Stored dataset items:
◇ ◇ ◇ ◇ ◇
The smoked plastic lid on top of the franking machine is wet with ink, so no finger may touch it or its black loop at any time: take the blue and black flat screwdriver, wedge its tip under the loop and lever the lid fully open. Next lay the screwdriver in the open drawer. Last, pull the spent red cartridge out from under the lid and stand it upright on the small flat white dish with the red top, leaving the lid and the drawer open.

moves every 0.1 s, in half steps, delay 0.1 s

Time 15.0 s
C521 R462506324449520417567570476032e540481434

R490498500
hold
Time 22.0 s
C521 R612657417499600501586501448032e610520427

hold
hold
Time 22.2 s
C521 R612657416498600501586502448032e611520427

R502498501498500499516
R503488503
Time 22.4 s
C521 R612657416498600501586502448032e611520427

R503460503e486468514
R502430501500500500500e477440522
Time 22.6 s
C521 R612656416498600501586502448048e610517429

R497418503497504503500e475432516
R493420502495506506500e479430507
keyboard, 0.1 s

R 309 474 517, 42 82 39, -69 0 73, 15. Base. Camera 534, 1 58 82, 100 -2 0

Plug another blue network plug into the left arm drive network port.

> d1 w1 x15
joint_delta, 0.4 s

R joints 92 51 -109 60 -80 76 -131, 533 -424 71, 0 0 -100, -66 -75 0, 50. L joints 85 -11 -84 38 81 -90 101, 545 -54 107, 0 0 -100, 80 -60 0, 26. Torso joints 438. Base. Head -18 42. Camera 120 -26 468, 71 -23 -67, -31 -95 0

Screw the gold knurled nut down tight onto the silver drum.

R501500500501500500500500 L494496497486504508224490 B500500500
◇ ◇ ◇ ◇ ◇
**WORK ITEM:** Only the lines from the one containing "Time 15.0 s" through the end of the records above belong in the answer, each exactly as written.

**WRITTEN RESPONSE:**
Time 15.0 s
C521 R462506324449520417567570476032e540481434

R490498500
hold
Time 22.0 s
C521 R612657417499600501586501448032e610520427

hold
hold
Time 22.2 s
C521 R612657416498600501586502448032e611520427

R502498501498500499516
R503488503
Time 22.4 s
C521 R612657416498600501586502448032e611520427

R503460503e486468514
R502430501500500500500e477440522
Time 22.6 s
C521 R612656416498600501586502448048e610517429

R497418503497504503500e475432516
R493420502495506506500e479430507
keyboard, 0.1 s

R 309 474 517, 42 82 39, -69 0 73, 15. Base. Camera 534, 1 58 82, 100 -2 0

Plug another blue network plug into the left arm drive network port.

> d1 w1 x15
joint_delta, 0.4 s

R joints 92 51 -109 60 -80 76 -131, 533 -424 71, 0 0 -100, -66 -75 0, 50. L joints 85 -11 -84 38 81 -90 101, 545 -54 107, 0 0 -100, 80 -60 0, 26. Torso joints 438. Base. Head -18 42. Camera 120 -26 468, 71 -23 -67, -31 -95 0

Screw the gold knurled nut down tight onto the silver drum.

R501500500501500500500500 L494496497486504508224490 B500500500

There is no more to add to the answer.